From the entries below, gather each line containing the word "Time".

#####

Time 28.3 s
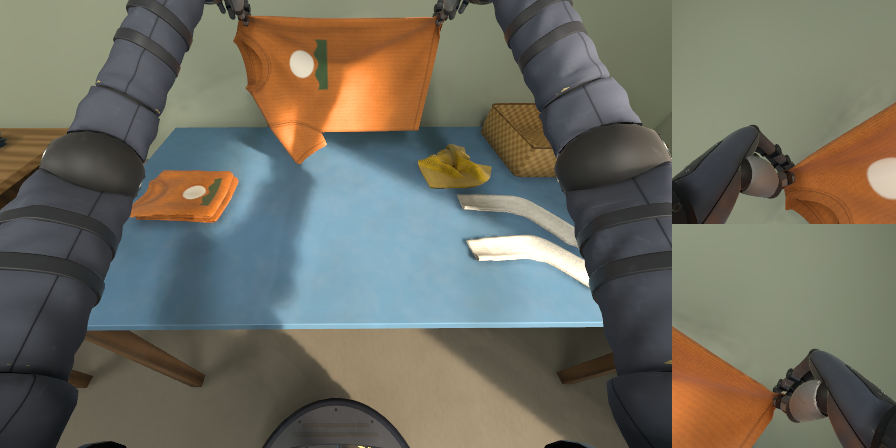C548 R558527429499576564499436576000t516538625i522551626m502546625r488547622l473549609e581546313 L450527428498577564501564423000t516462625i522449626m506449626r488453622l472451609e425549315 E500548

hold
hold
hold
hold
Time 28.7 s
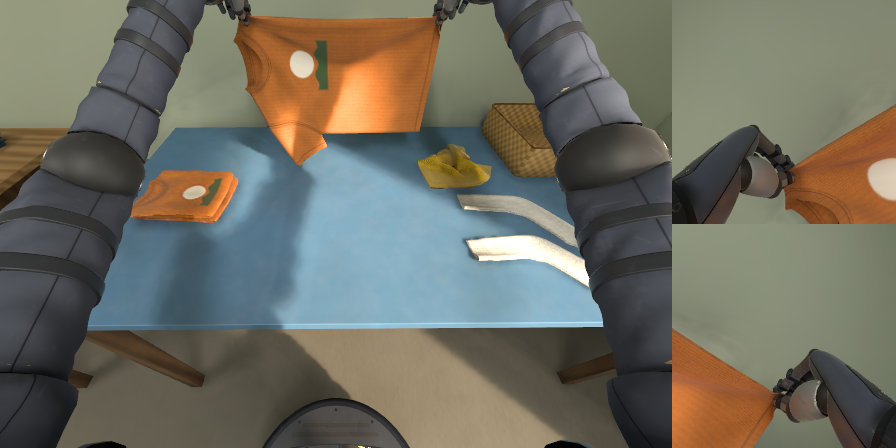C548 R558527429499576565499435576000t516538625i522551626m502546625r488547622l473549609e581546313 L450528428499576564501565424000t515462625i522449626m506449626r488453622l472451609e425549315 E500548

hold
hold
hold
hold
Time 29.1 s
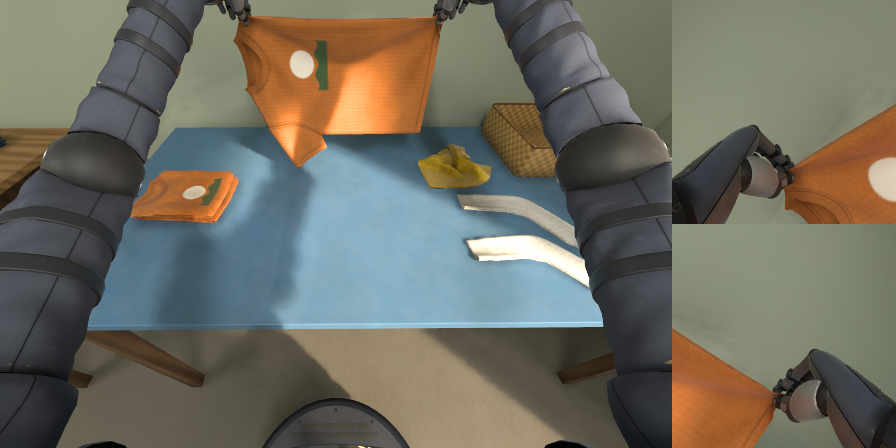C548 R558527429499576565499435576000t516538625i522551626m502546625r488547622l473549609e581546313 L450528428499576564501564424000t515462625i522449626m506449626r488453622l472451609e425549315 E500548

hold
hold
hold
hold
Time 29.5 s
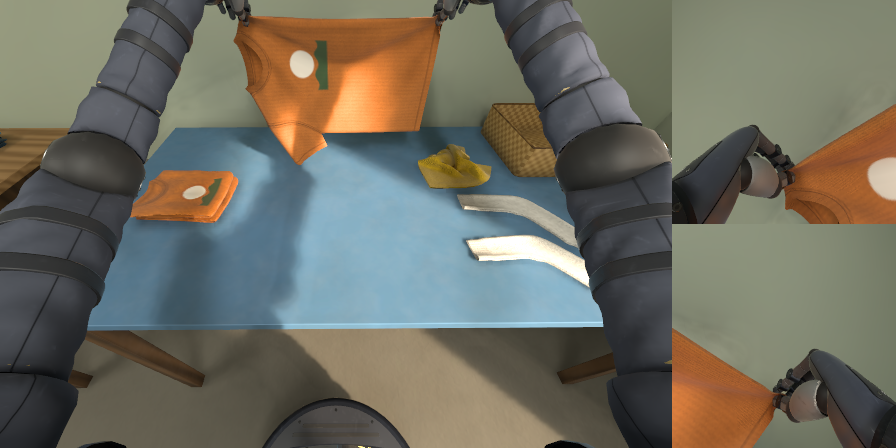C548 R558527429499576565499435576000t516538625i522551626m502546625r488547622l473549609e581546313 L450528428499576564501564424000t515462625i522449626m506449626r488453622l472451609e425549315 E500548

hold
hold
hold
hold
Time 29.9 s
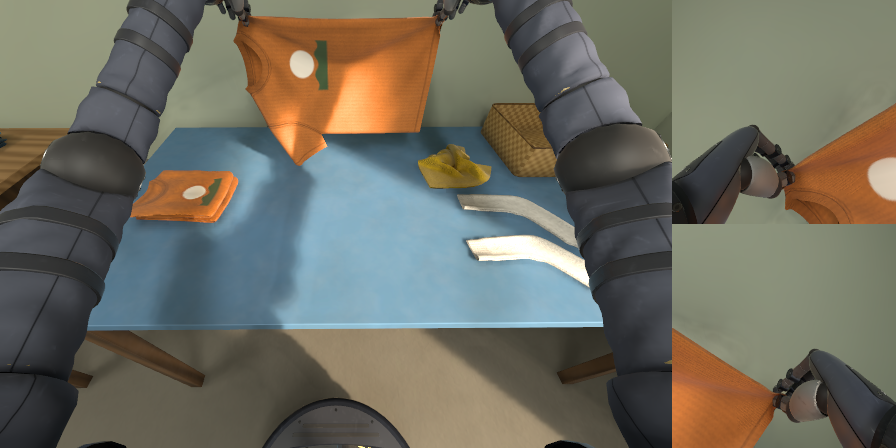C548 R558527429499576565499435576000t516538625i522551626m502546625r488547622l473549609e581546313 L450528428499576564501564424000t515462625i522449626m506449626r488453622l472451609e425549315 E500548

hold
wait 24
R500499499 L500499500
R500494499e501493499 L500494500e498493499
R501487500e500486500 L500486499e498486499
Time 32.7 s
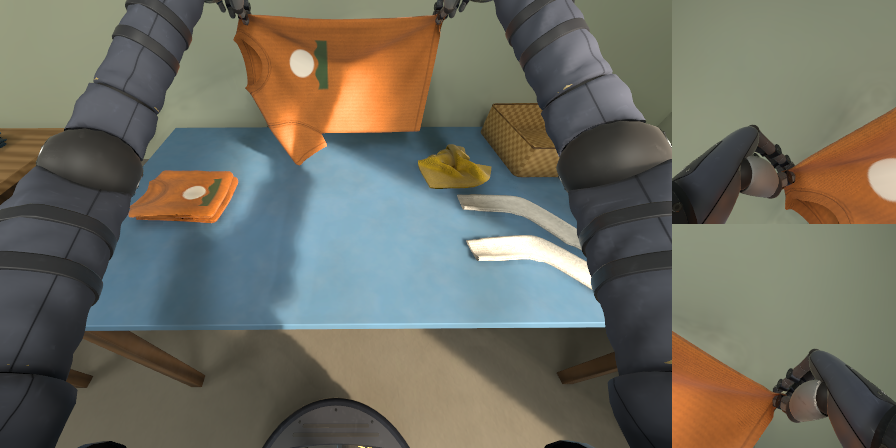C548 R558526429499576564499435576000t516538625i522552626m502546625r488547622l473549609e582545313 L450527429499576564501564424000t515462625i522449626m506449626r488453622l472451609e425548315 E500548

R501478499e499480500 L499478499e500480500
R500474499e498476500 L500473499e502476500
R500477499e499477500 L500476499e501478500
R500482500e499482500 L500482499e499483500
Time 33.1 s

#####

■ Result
Time 28.3 s
Time 28.7 s
Time 29.1 s
Time 29.5 s
Time 29.9 s
Time 32.7 s
Time 33.1 s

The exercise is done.